My Life in Paris: Goodbye Kitty

Theadora remembers the good times she has shared with her feline friend.

Everyone has a favorite bright-eyed, bushy-tailed coworker. He had Kitty (aka ‘Special K’). Sadly, my spunky, fast-grooving Parisian tortoiseshell calico left this world for another Fancy Feast early on January 8th; however, memories of this tricolor feline’s exploits will continue to inspire me every day.

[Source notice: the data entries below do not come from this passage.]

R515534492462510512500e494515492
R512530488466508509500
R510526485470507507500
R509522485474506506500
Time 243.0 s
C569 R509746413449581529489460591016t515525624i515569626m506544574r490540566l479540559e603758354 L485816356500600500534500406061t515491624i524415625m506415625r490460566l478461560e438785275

I remember the time I almost missed Moon Young Hee’s show in Saint Germain des Pres during Paris Fashion Week. What would Kitty do? I asked myself. She wouldn’t cry, she knew that. No, she’d run like she was out of a can of Whiskas, and that’s what I did. With 20 minutes and 20 blocks to go before the start of the Luna show, I launched into full throttle. From zero to one hundred, I ran and reached Saint-Germain-des-Prés in record time. I strutted in as the Moon show was about to start, in an old laboratory on the rue de l’École de Médecine. With Kitty still on my mind, feeling fancy but sweaty, I left my cat mirror glasses on for the entire show. As strutting models kicked up dust on the catwalk of the old lab, I basked in the warmth as the setting sun sent golden rays through its floor-to-ceiling glass panels.

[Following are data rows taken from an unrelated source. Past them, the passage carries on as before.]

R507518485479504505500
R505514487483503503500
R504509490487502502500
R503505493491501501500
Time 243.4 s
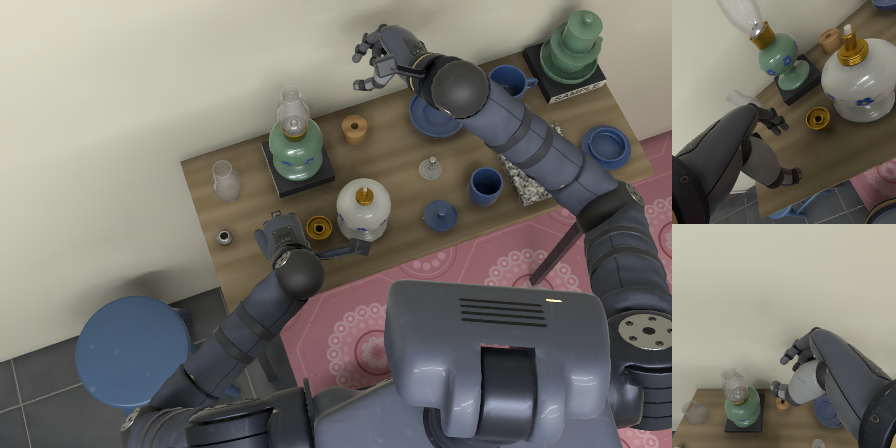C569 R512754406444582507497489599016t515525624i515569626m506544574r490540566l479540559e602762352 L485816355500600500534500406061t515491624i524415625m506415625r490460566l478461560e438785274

And, of course, it’s impossible to think of Kitty and not remember how we’d shake off the writer’s blues with online shopping sprees, weaving between black and red zebra-print tulle blouses and my grow cart. The dance also moves to the rhythm of Justin Bieber or Taio Cruz. “Ayo, I’ve got to let it go,” Kitty would seem to sing as she jumped and boxed with both paws in the air. “Let’s write it like it’s dynamite.”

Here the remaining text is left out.